On the one hand, individuals are the most common perpetrators of financial fraud, acting alone or in collusion, and their knowledge of internal systems allows them to exploit weaknesses in controls, accounting policies, or approval processes. However, the growing integration of technology into accounting processes has given rise to new perpetrators of automation who execute, supply, or cover up fraud (Dewi et al., 2024; Erazo-Castillo & De la A-Muñoz, 2023; Leal et al., 2020; Ocampo, 2023; Zambrano Vargas, 2017).
That said, these automated entities include bots, programmed scripts, RPAs (robotic process automation), and specialized malware. Therefore, accurate classification of the executing entity is essential to understanding the perpetration of fraud and appropriate control and defense mechanisms (code auditing, monitoring of automatic processes, cross-validation between human and automated systems), since the presence of automated actors poses challenges in terms of technological governance, traceability, and legal responsibility (Nazarova et al., 2020; Ocampo, 2023; Ramos et al., 2022; Wan-Hussin et al., 2021).

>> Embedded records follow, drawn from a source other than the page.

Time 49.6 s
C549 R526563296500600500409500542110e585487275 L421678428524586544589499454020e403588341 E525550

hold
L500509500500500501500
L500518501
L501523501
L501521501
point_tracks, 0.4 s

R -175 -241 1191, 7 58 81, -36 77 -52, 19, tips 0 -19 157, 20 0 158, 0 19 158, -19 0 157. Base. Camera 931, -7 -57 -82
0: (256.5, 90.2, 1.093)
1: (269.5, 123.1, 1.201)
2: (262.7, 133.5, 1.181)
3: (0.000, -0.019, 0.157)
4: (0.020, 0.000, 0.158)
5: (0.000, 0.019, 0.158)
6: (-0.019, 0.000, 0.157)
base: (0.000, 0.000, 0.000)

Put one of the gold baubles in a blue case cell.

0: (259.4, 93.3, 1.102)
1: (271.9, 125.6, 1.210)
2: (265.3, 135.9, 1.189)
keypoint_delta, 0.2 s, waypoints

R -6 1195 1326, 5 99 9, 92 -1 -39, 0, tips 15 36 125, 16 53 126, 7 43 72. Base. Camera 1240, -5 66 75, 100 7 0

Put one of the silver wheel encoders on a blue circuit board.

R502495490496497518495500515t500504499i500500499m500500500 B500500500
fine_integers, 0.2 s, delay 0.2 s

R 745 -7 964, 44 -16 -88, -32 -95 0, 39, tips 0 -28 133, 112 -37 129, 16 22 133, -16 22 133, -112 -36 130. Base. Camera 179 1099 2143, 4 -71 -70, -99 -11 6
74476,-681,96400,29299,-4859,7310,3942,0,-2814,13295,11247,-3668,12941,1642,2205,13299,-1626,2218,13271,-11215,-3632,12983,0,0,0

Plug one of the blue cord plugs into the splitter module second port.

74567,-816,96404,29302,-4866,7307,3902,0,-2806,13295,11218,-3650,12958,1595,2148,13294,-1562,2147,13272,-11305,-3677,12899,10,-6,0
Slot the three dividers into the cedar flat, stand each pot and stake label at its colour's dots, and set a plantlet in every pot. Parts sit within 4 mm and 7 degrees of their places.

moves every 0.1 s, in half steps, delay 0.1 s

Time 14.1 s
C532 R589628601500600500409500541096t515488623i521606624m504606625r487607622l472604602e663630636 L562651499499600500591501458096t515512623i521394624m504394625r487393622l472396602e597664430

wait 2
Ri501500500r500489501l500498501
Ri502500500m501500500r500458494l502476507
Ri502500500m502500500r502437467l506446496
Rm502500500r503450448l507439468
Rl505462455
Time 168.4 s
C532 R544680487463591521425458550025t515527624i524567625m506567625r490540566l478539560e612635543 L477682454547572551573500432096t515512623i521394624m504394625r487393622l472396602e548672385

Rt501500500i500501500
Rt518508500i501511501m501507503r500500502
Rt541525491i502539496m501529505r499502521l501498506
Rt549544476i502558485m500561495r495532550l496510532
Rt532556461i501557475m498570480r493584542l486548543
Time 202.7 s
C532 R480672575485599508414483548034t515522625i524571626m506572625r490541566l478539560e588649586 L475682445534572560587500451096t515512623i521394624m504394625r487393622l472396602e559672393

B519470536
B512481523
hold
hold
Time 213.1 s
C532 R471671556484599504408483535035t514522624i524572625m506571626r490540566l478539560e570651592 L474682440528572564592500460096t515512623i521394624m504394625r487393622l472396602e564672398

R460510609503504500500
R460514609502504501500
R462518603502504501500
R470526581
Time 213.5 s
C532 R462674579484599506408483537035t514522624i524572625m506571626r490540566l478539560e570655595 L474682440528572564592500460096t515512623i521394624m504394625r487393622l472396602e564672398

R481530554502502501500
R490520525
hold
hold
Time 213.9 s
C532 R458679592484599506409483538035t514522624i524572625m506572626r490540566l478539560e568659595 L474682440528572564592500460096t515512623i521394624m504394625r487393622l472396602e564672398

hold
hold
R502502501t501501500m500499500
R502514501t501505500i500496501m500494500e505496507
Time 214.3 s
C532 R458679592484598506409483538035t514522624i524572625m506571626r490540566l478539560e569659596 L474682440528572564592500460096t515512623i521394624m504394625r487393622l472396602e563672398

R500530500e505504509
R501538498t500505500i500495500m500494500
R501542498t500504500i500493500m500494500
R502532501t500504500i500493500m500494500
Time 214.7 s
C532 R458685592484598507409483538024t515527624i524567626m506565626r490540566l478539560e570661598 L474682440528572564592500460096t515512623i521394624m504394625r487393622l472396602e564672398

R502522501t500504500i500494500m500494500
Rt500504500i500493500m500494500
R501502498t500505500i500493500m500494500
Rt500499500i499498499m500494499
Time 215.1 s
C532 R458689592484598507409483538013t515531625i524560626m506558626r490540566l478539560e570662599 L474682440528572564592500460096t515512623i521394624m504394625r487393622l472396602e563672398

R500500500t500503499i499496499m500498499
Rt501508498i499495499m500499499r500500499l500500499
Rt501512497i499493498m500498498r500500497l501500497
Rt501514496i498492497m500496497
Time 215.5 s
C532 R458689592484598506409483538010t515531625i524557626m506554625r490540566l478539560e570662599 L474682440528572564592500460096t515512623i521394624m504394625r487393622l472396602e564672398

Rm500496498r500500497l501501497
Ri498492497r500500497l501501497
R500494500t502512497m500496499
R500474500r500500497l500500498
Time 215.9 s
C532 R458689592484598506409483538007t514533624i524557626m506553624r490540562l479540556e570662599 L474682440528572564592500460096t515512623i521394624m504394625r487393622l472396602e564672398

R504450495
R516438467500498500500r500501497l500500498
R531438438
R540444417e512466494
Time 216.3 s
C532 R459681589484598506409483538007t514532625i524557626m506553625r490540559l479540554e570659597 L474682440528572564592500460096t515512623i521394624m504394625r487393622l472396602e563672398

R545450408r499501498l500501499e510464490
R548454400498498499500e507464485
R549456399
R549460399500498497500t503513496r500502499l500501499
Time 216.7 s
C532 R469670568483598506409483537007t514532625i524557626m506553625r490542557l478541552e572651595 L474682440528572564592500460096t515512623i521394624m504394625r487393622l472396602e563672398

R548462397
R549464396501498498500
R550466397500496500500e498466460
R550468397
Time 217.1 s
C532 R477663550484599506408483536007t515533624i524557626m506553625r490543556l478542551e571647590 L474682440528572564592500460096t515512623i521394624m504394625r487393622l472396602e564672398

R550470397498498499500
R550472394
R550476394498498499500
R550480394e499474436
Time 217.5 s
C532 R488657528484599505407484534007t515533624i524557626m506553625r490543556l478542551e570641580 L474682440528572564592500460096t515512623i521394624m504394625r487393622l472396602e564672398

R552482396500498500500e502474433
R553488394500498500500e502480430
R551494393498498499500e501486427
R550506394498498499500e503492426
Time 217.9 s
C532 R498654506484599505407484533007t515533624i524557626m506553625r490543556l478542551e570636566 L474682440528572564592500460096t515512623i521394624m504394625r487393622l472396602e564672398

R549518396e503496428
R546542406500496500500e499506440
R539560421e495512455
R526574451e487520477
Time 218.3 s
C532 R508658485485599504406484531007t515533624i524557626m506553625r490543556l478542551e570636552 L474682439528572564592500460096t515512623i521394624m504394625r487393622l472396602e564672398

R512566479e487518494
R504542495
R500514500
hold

In summary, the intentional dimension requires understanding the type of intent of the fraudster (malicious, non-malicious, or accidental), which is intertwined with personal, institutional, or circumstantial motivation, conditioning the way in which fraud is designed, executed, and justified within the organizational environment. In turn, the persistence of fraud (transitory or permanent) distinguishes between isolated events and systematic schemes that become institutionalized in the entity’s financial culture, a dynamic that is exacerbated by the level of the fraudster’s ability, which ranges from low, medium, and high skill, capable of circumventing controls; and the executing entity (human or automated—bots, scripts, RPA, or malware), which introduces a technical complexity that challenges traditional audit and internal control models, requiring multidisciplinary approaches that integrate accounting, cybersecurity, and technology governance.

4.1.2. Second Category: Execution of Fraud—Dimension: Method

The execution of fraud is addressed by analyzing the methods used to manipulate financial statements, including recurring fraudulent tactics, schemes, or practices such as altering records, falsifying documents, or using complex corporate structures to cover up illegal operations. Therefore, understanding the methods opens the door to the construction of detection models based on anomalous patterns and the development of more effective forensic audits.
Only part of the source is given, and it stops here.